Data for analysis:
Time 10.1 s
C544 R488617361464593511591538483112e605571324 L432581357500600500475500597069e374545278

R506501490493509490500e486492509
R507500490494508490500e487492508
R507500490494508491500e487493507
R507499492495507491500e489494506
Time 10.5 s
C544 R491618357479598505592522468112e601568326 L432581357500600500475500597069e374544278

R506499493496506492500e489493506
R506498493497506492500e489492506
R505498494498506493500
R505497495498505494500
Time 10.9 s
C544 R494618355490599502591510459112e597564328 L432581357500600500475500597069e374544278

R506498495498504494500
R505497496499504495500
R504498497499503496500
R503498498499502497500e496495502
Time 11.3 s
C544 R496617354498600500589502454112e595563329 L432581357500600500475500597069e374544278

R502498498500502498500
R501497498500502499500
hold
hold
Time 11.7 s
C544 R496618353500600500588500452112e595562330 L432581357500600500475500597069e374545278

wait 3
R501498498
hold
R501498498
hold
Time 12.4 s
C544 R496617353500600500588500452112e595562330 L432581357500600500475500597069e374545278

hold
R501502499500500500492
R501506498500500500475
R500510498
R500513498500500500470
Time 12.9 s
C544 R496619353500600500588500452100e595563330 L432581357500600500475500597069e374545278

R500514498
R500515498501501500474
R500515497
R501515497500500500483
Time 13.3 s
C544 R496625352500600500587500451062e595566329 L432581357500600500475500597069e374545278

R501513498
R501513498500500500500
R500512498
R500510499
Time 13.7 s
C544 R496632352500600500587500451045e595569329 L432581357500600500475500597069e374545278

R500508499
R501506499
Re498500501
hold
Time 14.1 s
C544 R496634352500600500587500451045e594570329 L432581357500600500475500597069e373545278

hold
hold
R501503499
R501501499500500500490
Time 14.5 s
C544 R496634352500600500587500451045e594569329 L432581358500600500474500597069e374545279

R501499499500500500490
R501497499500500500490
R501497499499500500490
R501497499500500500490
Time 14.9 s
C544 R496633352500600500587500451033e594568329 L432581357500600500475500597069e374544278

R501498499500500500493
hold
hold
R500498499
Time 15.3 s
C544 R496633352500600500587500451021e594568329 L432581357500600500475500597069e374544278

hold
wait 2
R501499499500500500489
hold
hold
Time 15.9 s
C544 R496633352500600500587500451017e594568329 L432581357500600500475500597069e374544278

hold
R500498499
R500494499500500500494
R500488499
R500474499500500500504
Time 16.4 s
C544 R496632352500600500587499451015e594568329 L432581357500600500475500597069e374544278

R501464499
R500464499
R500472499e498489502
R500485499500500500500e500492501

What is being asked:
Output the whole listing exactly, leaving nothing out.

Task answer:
Time 10.1 s
C544 R488617361464593511591538483112e605571324 L432581357500600500475500597069e374545278

R506501490493509490500e486492509
R507500490494508490500e487492508
R507500490494508491500e487493507
R507499492495507491500e489494506
Time 10.5 s
C544 R491618357479598505592522468112e601568326 L432581357500600500475500597069e374544278

R506499493496506492500e489493506
R506498493497506492500e489492506
R505498494498506493500
R505497495498505494500
Time 10.9 s
C544 R494618355490599502591510459112e597564328 L432581357500600500475500597069e374544278

R506498495498504494500
R505497496499504495500
R504498497499503496500
R503498498499502497500e496495502
Time 11.3 s
C544 R496617354498600500589502454112e595563329 L432581357500600500475500597069e374544278

R502498498500502498500
R501497498500502499500
hold
hold
Time 11.7 s
C544 R496618353500600500588500452112e595562330 L432581357500600500475500597069e374545278

wait 3
R501498498
hold
R501498498
hold
Time 12.4 s
C544 R496617353500600500588500452112e595562330 L432581357500600500475500597069e374545278

hold
R501502499500500500492
R501506498500500500475
R500510498
R500513498500500500470
Time 12.9 s
C544 R496619353500600500588500452100e595563330 L432581357500600500475500597069e374545278

R500514498
R500515498501501500474
R500515497
R501515497500500500483
Time 13.3 s
C544 R496625352500600500587500451062e595566329 L432581357500600500475500597069e374545278

R501513498
R501513498500500500500
R500512498
R500510499
Time 13.7 s
C544 R496632352500600500587500451045e595569329 L432581357500600500475500597069e374545278

R500508499
R501506499
Re498500501
hold
Time 14.1 s
C544 R496634352500600500587500451045e594570329 L432581357500600500475500597069e373545278

hold
hold
R501503499
R501501499500500500490
Time 14.5 s
C544 R496634352500600500587500451045e594569329 L432581358500600500474500597069e374545279

R501499499500500500490
R501497499500500500490
R501497499499500500490
R501497499500500500490
Time 14.9 s
C544 R496633352500600500587500451033e594568329 L432581357500600500475500597069e374544278

R501498499500500500493
hold
hold
R500498499
Time 15.3 s
C544 R496633352500600500587500451021e594568329 L432581357500600500475500597069e374544278

hold
wait 2
R501499499500500500489
hold
hold
Time 15.9 s
C544 R496633352500600500587500451017e594568329 L432581357500600500475500597069e374544278

hold
R500498499
R500494499500500500494
R500488499
R500474499500500500504
Time 16.4 s
C544 R496632352500600500587499451015e594568329 L432581357500600500475500597069e374544278

R501464499
R500464499
R500472499e498489502
R500485499500500500500e500492501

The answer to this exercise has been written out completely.